Moreover, ginsenoside Rg3 strengthens the cytotoxicity of 5-Fluorouracil and oxaliplatin and further inhibited the progression of colorectal cancer via regulating the angiogenesis-related genes.27) PCNA is closely correlated with DNA synthesis and plays an important role in regulating cell proliferation.28) Cyclin D1 is involved in the proliferation of hepatocellular carcinoma.29) Previous studies revealed that ginsenoside Rg3 regulates the adherent property of prostate cancer cells via suppressing the expression of PCNA, prostate specific antigen (PSA), androgen receptor (AR) and 5alpha-reductase (5alphaR) and inhibits the progression of colorectal cancer via regulating CCA T1/cyclin D1 axis.30,31) Meanwhile, HOXC8 involved in the proliferation and drug resistance via regulating cyclin D1 and PCNA pathways.32) Then we explored the possible effects of ginsenoside Rg3 and oxaliplatin on PCNA and cyclin D1. We found that the expression of PCNA and cyclin D1 in ginsenoside Rg3 + oxaliplatin group was significantly lower than that in ginsenoside Rg3 group and oxaliplatin group. This might work through the underlying mechanism that ginsenoside Rg3 + oxaliplatin downregulates the expression of cyclin D1, and weakens the combination of cyclin D1 and CDK4, fails to form cyclin D1-CDK4 compounds,33–35) which further inhibits cell proliferation, suppresses the expression of PCNA, and promotes the apoptosis of SMMC-7721.

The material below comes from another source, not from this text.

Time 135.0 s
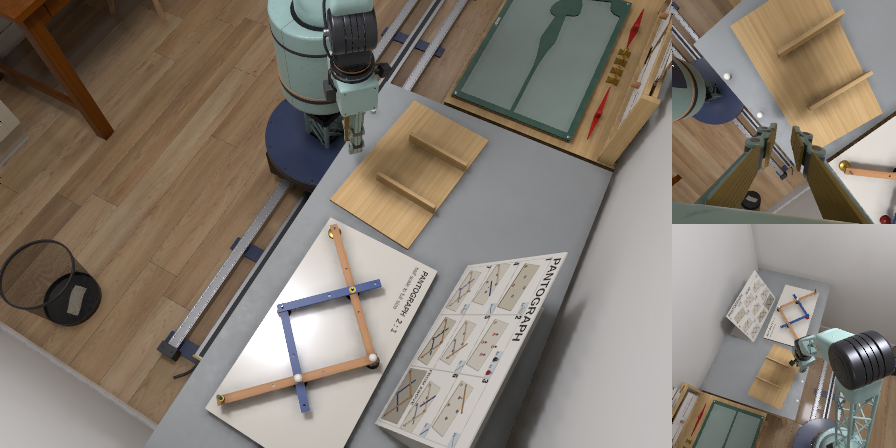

The present study investigated the potential effects of ginsenoside Rg3 + oxaliplatin on the proliferation and apoptosis of hepatocellular carcinoma cell SMMC-7721. This study is limited to cells. Further study should verify these results in animals and clinical trials and evaluate the possible toxic side effects of ginsenoside Rg3 + oxaliplatin.
To sum up, ginsenoside Rg3 + oxaliplatin repressed proliferation and promoted apoptosis of hepatocellular carcinoma cell SMMC-7721 via downregulating the expression of PCNA and cyclin D1. The present study integrated ginsenoside Rg3 and oxaliplatin for the treatment of hepatocellular carcinoma, which may lay a basis for further study.
This study was supported by Nanjing Military Region Medical Science and Technology Innovation Project (11Z014).
The authors declare no conflict of interest.